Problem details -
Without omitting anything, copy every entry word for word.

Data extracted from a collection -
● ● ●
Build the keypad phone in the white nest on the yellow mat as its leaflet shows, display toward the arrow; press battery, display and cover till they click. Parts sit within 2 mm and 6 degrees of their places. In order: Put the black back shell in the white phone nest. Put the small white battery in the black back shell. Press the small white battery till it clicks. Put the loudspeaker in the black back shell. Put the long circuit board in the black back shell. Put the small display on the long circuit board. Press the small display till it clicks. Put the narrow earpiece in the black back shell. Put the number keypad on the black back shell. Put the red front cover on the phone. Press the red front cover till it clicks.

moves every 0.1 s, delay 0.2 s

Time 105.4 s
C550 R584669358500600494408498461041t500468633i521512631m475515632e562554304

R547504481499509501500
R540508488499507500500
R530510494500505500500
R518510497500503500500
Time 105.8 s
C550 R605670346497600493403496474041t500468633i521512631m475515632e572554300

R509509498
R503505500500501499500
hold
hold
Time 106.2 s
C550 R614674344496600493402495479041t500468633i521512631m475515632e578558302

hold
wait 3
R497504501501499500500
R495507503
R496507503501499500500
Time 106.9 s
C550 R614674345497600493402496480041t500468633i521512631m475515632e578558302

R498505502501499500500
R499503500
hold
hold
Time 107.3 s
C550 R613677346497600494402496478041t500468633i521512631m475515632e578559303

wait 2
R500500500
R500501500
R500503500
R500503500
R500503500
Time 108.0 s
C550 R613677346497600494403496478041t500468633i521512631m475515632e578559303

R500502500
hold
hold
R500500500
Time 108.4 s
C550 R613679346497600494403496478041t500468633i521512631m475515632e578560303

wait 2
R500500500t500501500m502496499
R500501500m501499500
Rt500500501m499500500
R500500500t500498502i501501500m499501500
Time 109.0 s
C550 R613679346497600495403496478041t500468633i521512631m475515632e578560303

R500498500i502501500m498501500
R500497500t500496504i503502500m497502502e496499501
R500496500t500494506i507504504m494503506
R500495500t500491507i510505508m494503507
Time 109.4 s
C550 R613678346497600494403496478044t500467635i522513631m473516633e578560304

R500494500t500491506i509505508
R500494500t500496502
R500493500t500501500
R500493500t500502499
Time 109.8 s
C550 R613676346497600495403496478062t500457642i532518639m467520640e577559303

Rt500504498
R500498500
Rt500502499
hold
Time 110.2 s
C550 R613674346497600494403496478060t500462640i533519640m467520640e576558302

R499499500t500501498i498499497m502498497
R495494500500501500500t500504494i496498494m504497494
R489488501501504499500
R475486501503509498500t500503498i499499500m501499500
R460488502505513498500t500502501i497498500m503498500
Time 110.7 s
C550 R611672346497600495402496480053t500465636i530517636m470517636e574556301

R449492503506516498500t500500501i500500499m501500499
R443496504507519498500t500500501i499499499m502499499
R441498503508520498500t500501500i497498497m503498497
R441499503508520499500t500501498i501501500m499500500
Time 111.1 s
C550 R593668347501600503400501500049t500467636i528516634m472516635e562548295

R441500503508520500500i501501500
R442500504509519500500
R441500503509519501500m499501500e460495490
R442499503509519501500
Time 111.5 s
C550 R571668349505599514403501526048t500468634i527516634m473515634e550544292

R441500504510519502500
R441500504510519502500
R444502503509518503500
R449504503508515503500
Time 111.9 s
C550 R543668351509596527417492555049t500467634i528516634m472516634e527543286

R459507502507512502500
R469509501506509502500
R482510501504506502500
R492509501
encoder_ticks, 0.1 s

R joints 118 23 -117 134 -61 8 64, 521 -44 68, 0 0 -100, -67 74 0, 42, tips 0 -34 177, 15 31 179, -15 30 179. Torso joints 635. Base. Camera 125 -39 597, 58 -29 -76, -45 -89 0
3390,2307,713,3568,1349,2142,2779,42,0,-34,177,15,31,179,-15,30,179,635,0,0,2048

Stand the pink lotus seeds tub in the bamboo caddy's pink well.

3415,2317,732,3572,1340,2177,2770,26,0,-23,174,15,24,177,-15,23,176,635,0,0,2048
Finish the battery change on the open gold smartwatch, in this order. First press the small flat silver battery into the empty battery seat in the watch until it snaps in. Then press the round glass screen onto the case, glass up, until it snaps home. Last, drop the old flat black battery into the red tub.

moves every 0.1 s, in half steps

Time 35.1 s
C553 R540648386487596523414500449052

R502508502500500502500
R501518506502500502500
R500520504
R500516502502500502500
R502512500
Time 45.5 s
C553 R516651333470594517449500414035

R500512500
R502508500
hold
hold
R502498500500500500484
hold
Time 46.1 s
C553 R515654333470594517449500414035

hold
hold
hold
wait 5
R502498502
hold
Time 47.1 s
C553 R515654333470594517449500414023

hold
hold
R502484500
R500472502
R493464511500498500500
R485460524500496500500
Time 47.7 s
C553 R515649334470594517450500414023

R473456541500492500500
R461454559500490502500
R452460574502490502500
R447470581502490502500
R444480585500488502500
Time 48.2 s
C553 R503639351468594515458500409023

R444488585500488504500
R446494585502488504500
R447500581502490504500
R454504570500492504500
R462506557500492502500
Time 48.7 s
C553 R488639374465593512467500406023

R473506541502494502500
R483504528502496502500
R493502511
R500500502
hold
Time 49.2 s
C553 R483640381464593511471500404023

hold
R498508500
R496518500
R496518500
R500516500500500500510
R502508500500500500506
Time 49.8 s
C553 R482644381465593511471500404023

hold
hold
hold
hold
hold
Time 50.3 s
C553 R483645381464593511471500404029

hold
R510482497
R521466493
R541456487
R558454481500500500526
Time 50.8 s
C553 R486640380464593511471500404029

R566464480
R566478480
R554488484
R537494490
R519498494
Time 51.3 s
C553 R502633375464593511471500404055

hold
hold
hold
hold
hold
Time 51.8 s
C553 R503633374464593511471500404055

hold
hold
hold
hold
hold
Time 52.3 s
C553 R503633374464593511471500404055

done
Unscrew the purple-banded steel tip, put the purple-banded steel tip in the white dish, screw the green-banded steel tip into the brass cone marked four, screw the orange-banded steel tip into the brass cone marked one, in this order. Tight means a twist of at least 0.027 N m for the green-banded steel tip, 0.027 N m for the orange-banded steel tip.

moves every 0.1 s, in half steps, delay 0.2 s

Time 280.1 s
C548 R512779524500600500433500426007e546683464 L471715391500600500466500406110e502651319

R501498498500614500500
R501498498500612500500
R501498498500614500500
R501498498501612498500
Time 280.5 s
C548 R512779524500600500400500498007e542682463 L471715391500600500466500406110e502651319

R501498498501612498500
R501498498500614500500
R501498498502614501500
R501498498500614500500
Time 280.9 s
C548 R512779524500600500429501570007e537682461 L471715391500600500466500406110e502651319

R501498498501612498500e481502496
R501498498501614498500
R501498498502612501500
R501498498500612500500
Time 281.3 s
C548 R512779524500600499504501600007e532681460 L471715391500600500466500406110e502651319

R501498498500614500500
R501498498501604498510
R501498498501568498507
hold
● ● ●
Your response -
Build the keypad phone in the white nest on the yellow mat as its leaflet shows, display toward the arrow; press battery, display and cover till they click. Parts sit within 2 mm and 6 degrees of their places. In order: Put the black back shell in the white phone nest. Put the small white battery in the black back shell. Press the small white battery till it clicks. Put the loudspeaker in the black back shell. Put the long circuit board in the black back shell. Put the small display on the long circuit board. Press the small display till it clicks. Put the narrow earpiece in the black back shell. Put the number keypad on the black back shell. Put the red front cover on the phone. Press the red front cover till it clicks.

moves every 0.1 s, delay 0.2 s

Time 105.4 s
C550 R584669358500600494408498461041t500468633i521512631m475515632e562554304

R547504481499509501500
R540508488499507500500
R530510494500505500500
R518510497500503500500
Time 105.8 s
C550 R605670346497600493403496474041t500468633i521512631m475515632e572554300

R509509498
R503505500500501499500
hold
hold
Time 106.2 s
C550 R614674344496600493402495479041t500468633i521512631m475515632e578558302

hold
wait 3
R497504501501499500500
R495507503
R496507503501499500500
Time 106.9 s
C550 R614674345497600493402496480041t500468633i521512631m475515632e578558302

R498505502501499500500
R499503500
hold
hold
Time 107.3 s
C550 R613677346497600494402496478041t500468633i521512631m475515632e578559303

wait 2
R500500500
R500501500
R500503500
R500503500
R500503500
Time 108.0 s
C550 R613677346497600494403496478041t500468633i521512631m475515632e578559303

R500502500
hold
hold
R500500500
Time 108.4 s
C550 R613679346497600494403496478041t500468633i521512631m475515632e578560303

wait 2
R500500500t500501500m502496499
R500501500m501499500
Rt500500501m499500500
R500500500t500498502i501501500m499501500
Time 109.0 s
C550 R613679346497600495403496478041t500468633i521512631m475515632e578560303

R500498500i502501500m498501500
R500497500t500496504i503502500m497502502e496499501
R500496500t500494506i507504504m494503506
R500495500t500491507i510505508m494503507
Time 109.4 s
C550 R613678346497600494403496478044t500467635i522513631m473516633e578560304

R500494500t500491506i509505508
R500494500t500496502
R500493500t500501500
R500493500t500502499
Time 109.8 s
C550 R613676346497600495403496478062t500457642i532518639m467520640e577559303

Rt500504498
R500498500
Rt500502499
hold
Time 110.2 s
C550 R613674346497600494403496478060t500462640i533519640m467520640e576558302

R499499500t500501498i498499497m502498497
R495494500500501500500t500504494i496498494m504497494
R489488501501504499500
R475486501503509498500t500503498i499499500m501499500
R460488502505513498500t500502501i497498500m503498500
Time 110.7 s
C550 R611672346497600495402496480053t500465636i530517636m470517636e574556301

R449492503506516498500t500500501i500500499m501500499
R443496504507519498500t500500501i499499499m502499499
R441498503508520498500t500501500i497498497m503498497
R441499503508520499500t500501498i501501500m499500500
Time 111.1 s
C550 R593668347501600503400501500049t500467636i528516634m472516635e562548295

R441500503508520500500i501501500
R442500504509519500500
R441500503509519501500m499501500e460495490
R442499503509519501500
Time 111.5 s
C550 R571668349505599514403501526048t500468634i527516634m473515634e550544292

R441500504510519502500
R441500504510519502500
R444502503509518503500
R449504503508515503500
Time 111.9 s
C550 R543668351509596527417492555049t500467634i528516634m472516634e527543286

R459507502507512502500
R469509501506509502500
R482510501504506502500
R492509501
encoder_ticks, 0.1 s

R joints 118 23 -117 134 -61 8 64, 521 -44 68, 0 0 -100, -67 74 0, 42, tips 0 -34 177, 15 31 179, -15 30 179. Torso joints 635. Base. Camera 125 -39 597, 58 -29 -76, -45 -89 0
3390,2307,713,3568,1349,2142,2779,42,0,-34,177,15,31,179,-15,30,179,635,0,0,2048

Stand the pink lotus seeds tub in the bamboo caddy's pink well.

3415,2317,732,3572,1340,2177,2770,26,0,-23,174,15,24,177,-15,23,176,635,0,0,2048
Finish the battery change on the open gold smartwatch, in this order. First press the small flat silver battery into the empty battery seat in the watch until it snaps in. Then press the round glass screen onto the case, glass up, until it snaps home. Last, drop the old flat black battery into the red tub.

moves every 0.1 s, in half steps

Time 35.1 s
C553 R540648386487596523414500449052

R502508502500500502500
R501518506502500502500
R500520504
R500516502502500502500
R502512500
Time 45.5 s
C553 R516651333470594517449500414035

R500512500
R502508500
hold
hold
R502498500500500500484
hold
Time 46.1 s
C553 R515654333470594517449500414035

hold
hold
hold
wait 5
R502498502
hold
Time 47.1 s
C553 R515654333470594517449500414023

hold
hold
R502484500
R500472502
R493464511500498500500
R485460524500496500500
Time 47.7 s
C553 R515649334470594517450500414023

R473456541500492500500
R461454559500490502500
R452460574502490502500
R447470581502490502500
R444480585500488502500
Time 48.2 s
C553 R503639351468594515458500409023

R444488585500488504500
R446494585502488504500
R447500581502490504500
R454504570500492504500
R462506557500492502500
Time 48.7 s
C553 R488639374465593512467500406023

R473506541502494502500
R483504528502496502500
R493502511
R500500502
hold
Time 49.2 s
C553 R483640381464593511471500404023

hold
R498508500
R496518500
R496518500
R500516500500500500510
R502508500500500500506
Time 49.8 s
C553 R482644381465593511471500404023

hold
hold
hold
hold
hold
Time 50.3 s
C553 R483645381464593511471500404029

hold
R510482497
R521466493
R541456487
R558454481500500500526
Time 50.8 s
C553 R486640380464593511471500404029

R566464480
R566478480
R554488484
R537494490
R519498494
Time 51.3 s
C553 R502633375464593511471500404055

hold
hold
hold
hold
hold
Time 51.8 s
C553 R503633374464593511471500404055

hold
hold
hold
hold
hold
Time 52.3 s
C553 R503633374464593511471500404055

done
Unscrew the purple-banded steel tip, put the purple-banded steel tip in the white dish, screw the green-banded steel tip into the brass cone marked four, screw the orange-banded steel tip into the brass cone marked one, in this order. Tight means a twist of at least 0.027 N m for the green-banded steel tip, 0.027 N m for the orange-banded steel tip.

moves every 0.1 s, in half steps, delay 0.2 s

Time 280.1 s
C548 R512779524500600500433500426007e546683464 L471715391500600500466500406110e502651319

R501498498500614500500
R501498498500612500500
R501498498500614500500
R501498498501612498500
Time 280.5 s
C548 R512779524500600500400500498007e542682463 L471715391500600500466500406110e502651319

R501498498501612498500
R501498498500614500500
R501498498502614501500
R501498498500614500500
Time 280.9 s
C548 R512779524500600500429501570007e537682461 L471715391500600500466500406110e502651319

R501498498501612498500e481502496
R501498498501614498500
R501498498502612501500
R501498498500612500500
Time 281.3 s
C548 R512779524500600499504501600007e532681460 L471715391500600500466500406110e502651319

R501498498500614500500
R501498498501604498510
R501498498501568498507
hold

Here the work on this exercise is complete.